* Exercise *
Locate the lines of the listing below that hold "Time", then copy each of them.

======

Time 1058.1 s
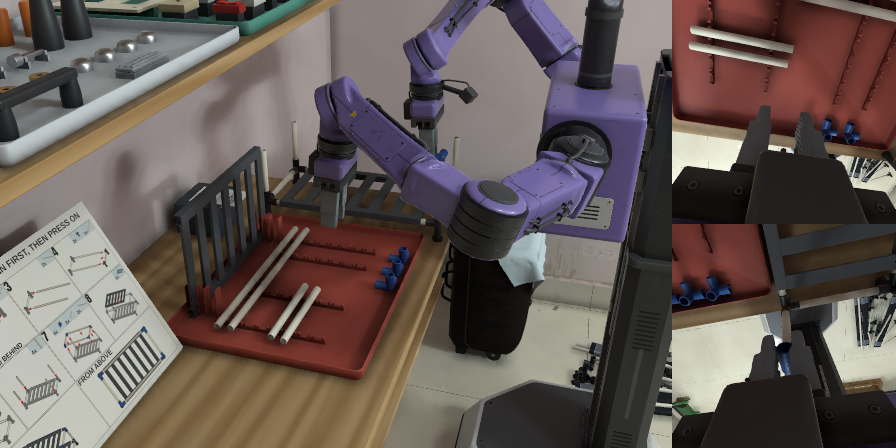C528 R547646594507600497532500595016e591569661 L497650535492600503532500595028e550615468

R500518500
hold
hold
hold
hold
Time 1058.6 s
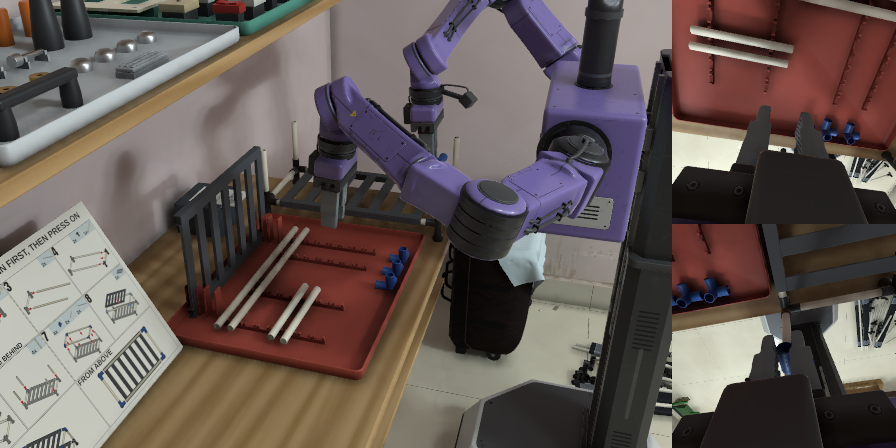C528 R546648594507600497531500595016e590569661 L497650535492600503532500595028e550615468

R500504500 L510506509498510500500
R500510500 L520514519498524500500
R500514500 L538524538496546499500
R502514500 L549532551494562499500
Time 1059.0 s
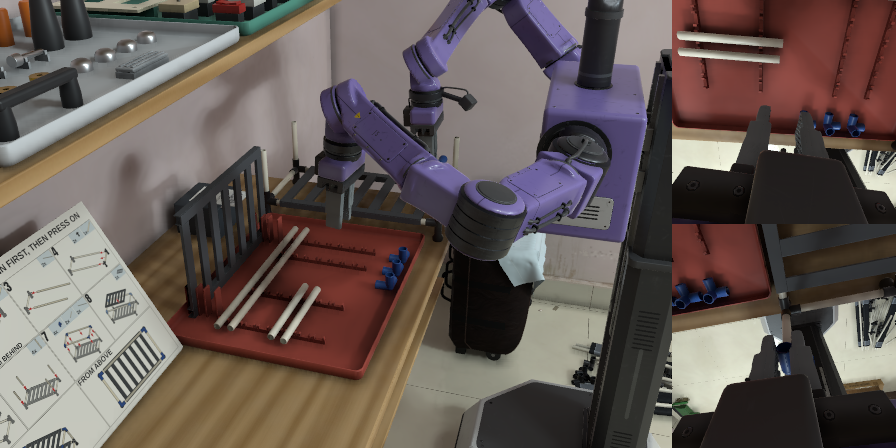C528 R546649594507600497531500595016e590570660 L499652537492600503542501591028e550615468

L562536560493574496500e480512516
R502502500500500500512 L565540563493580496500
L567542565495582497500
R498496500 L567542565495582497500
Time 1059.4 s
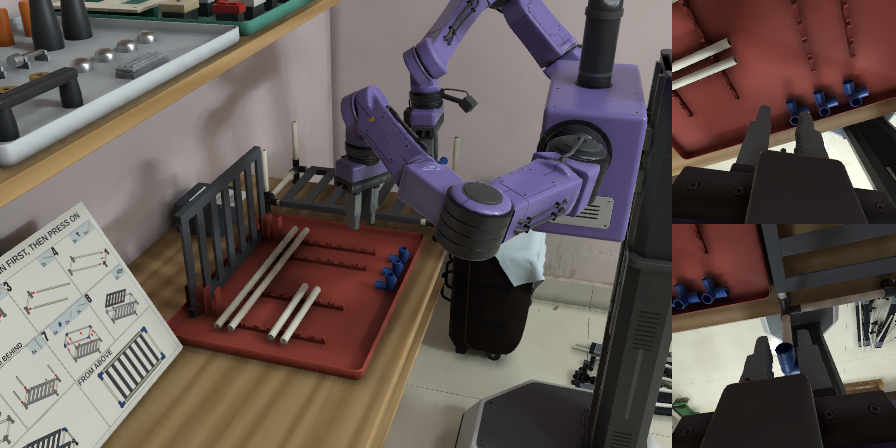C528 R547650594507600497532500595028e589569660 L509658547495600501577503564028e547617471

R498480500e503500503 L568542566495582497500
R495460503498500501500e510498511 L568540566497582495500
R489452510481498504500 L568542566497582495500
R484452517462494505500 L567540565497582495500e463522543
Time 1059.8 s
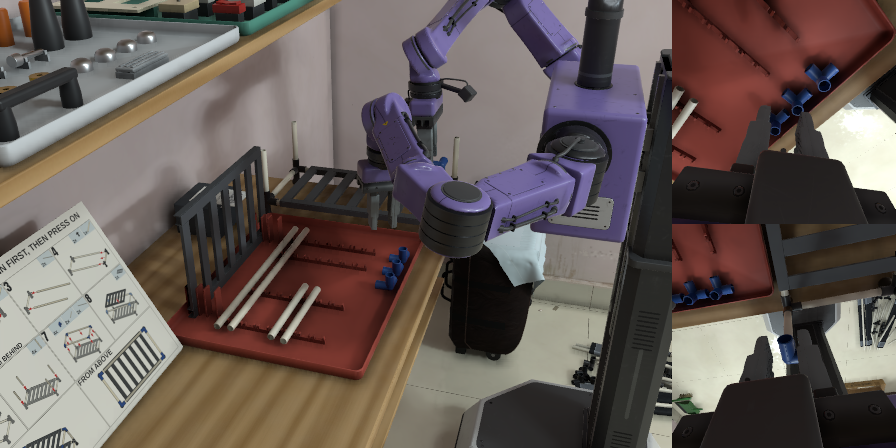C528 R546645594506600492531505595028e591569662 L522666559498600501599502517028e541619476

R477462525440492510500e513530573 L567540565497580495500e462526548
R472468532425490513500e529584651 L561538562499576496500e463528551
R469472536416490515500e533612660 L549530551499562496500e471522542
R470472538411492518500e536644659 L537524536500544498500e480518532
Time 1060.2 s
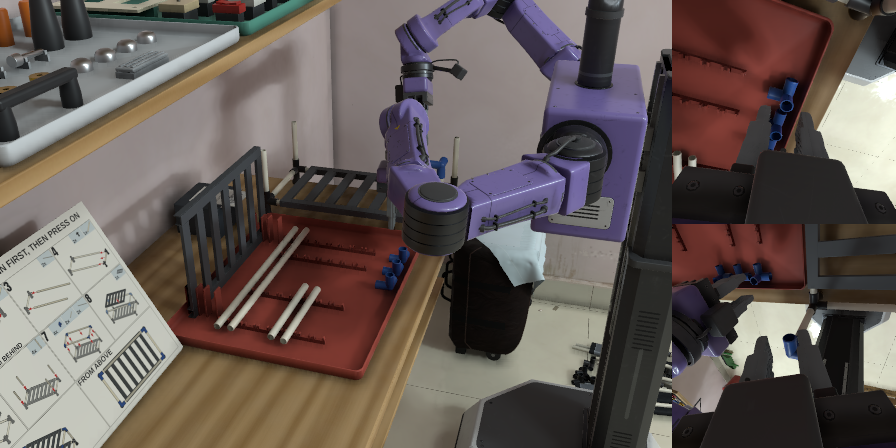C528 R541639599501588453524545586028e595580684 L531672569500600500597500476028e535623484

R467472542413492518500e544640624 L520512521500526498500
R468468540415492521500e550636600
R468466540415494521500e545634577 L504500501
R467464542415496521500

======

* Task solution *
Time 1058.1 s
Time 1058.6 s
Time 1059.0 s
Time 1059.4 s
Time 1059.8 s
Time 1060.2 s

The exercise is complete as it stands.